Garon v. Credit Foncier Canadien

92 A. 561, 37 R.I. 273, 1914 R.I. LEXIS 50
CourtSupreme Court of Rhode Island
DecidedDecember 18, 1914
StatusPublished

This text of 92 A. 561 (Garon v. Credit Foncier Canadien) is published on Counsel Stack Legal Research, covering Supreme Court of Rhode Island primary law. Counsel Stack provides free access to over 12 million legal documents including statutes, case law, regulations, and constitutions.

Bluebook
Garon v.
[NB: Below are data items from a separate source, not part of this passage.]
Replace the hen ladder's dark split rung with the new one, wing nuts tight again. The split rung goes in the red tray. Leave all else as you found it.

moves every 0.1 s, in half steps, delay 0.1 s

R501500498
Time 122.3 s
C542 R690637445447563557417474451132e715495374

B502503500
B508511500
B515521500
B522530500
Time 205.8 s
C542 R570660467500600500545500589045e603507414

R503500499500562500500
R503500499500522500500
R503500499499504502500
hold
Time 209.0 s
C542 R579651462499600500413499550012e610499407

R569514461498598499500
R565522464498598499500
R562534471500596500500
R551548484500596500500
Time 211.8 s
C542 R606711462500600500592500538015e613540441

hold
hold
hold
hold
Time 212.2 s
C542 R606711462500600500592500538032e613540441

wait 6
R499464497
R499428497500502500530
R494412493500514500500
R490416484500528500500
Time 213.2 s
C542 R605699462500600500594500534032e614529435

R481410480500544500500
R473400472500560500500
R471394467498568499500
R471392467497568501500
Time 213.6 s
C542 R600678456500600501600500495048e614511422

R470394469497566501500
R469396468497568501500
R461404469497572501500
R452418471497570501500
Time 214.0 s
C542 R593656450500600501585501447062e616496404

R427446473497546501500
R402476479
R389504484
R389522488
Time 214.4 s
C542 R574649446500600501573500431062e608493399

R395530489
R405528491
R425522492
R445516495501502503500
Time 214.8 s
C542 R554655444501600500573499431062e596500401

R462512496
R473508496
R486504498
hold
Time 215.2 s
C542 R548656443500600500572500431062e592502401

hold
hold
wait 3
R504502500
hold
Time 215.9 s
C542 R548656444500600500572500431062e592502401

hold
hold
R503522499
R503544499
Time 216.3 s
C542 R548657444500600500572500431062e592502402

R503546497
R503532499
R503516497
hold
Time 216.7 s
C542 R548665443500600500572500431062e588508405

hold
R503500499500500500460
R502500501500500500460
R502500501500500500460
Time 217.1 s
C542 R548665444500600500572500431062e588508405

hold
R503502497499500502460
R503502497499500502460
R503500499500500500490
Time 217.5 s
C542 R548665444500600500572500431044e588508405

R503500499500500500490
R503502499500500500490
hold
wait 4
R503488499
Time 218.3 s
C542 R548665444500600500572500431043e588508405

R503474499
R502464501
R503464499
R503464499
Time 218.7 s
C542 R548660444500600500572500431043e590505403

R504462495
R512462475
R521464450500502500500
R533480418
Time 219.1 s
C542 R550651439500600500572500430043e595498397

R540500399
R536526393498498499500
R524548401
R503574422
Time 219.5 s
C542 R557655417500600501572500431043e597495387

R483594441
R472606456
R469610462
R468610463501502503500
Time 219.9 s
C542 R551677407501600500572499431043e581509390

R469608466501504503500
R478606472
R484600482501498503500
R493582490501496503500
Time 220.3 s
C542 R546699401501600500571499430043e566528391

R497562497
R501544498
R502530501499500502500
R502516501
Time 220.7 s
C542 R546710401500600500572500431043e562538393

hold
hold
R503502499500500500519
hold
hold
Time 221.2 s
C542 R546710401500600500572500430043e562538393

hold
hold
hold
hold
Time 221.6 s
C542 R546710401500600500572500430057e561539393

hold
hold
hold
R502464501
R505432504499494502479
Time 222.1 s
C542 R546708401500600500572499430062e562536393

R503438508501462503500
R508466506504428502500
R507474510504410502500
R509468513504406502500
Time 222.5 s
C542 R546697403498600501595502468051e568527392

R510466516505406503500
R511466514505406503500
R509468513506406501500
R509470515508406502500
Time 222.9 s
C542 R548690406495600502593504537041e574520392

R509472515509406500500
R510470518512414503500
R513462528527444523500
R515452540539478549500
Credit Foncier Canadien, 92 A. 561, 37 R.I. 273, 1914 R.I. LEXIS 50 (R.I. 1914).

Opinion

Vincent, J.

The plaintiffs have brought suit against the defendant corporation in the Superior Court alleging that in April, 1910, they entered into an agreement with the defendant for the purchase of 2,100 shares of the stock of that corporation at one dollar per share; that in consideration of such purchase and prior to the issuing to them of certificates of stock and the payment of the money therefor the said corporation agreed in writing that it would at any time after one year from the 27th day of April, 1910, upon thirty days’ notice in writing, repurchase from the plaintiffs *274 the said shares of stock in the event that the plaintiffs should desire the money for the purpose of constructing buildings or for other good and worthy reasons; that in pursuance of this agreement to repurchase on the part of the defendant, the plaintiffs paid over to the defendant the sum of $2,100 in cash; that on the 23rd day of May, 1911, the parties plaintiff and defendant entered into another agreement in writing which was to be substituted for the first agreement whereupon the said defendant corporation agreed to repurchase the said 2,100 shares of stock in two installments of 1,050 shares each on the first days of October, 1911, and January, 1912, respectively, together with interest at the rate of 4 per cent.; that on the 28th day of October, 1911, in pursuance of the last named agreement, the defendant corporation repurchased 500 shares, paying to the plaintiff therefor the sum of $500; and that said corporation has refused to purchase the remainder of said shares in accordance with its agreement.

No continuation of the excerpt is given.